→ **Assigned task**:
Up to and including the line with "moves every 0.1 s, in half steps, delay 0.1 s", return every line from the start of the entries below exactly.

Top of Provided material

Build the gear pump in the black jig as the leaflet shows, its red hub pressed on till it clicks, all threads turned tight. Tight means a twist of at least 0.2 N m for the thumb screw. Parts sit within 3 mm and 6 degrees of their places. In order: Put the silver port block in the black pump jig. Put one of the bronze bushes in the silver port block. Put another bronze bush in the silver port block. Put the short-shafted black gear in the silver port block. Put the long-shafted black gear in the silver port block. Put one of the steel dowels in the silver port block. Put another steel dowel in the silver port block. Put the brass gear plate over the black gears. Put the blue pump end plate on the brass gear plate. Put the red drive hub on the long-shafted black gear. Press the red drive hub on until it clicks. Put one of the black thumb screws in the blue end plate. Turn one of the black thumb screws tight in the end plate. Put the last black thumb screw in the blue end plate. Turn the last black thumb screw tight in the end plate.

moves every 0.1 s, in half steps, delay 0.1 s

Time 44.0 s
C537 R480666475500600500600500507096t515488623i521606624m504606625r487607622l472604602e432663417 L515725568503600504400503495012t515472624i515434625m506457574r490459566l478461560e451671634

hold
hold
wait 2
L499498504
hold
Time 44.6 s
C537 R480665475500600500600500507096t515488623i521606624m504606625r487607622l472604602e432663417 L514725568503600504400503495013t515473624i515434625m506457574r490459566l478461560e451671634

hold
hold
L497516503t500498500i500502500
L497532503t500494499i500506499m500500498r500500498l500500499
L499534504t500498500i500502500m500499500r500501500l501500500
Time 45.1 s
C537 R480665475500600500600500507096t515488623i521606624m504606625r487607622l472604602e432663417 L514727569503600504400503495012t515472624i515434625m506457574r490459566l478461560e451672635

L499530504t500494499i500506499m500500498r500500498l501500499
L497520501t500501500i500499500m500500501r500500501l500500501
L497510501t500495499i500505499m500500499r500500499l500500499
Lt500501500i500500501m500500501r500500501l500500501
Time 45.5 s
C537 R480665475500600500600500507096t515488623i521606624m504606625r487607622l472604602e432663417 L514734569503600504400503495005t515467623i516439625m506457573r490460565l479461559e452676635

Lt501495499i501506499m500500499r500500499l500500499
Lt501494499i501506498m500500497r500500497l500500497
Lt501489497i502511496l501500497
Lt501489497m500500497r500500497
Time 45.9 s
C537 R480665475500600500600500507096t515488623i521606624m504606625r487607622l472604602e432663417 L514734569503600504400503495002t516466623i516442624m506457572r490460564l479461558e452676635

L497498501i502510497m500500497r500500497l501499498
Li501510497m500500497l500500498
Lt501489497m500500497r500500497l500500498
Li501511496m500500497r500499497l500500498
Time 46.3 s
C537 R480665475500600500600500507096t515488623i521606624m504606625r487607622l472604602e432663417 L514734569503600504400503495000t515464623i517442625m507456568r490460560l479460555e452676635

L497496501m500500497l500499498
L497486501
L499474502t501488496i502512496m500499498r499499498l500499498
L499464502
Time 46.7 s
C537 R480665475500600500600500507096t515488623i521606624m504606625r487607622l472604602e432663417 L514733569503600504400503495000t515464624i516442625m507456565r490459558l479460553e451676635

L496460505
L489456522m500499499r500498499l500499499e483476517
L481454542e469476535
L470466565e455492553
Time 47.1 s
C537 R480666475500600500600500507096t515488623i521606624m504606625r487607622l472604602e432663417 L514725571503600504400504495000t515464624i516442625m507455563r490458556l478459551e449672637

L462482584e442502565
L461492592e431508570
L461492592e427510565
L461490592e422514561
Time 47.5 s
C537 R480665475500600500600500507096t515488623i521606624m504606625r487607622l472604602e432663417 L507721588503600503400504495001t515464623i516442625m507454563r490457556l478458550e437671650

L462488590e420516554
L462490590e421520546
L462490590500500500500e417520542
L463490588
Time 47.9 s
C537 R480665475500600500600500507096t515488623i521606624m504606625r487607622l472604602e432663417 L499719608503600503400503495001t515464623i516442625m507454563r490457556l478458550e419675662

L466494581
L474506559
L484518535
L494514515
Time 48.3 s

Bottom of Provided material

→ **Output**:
Build the gear pump in the black jig as the leaflet shows, its red hub pressed on till it clicks, all threads turned tight. Tight means a twist of at least 0.2 N m for the thumb screw. Parts sit within 3 mm and 6 degrees of their places. In order: Put the silver port block in the black pump jig. Put one of the bronze bushes in the silver port block. Put another bronze bush in the silver port block. Put the short-shafted black gear in the silver port block. Put the long-shafted black gear in the silver port block. Put one of the steel dowels in the silver port block. Put another steel dowel in the silver port block. Put the brass gear plate over the black gears. Put the blue pump end plate on the brass gear plate. Put the red drive hub on the long-shafted black gear. Press the red drive hub on until it clicks. Put one of the black thumb screws in the blue end plate. Turn one of the black thumb screws tight in the end plate. Put the last black thumb screw in the blue end plate. Turn the last black thumb screw tight in the end plate.

moves every 0.1 s, in half steps, delay 0.1 s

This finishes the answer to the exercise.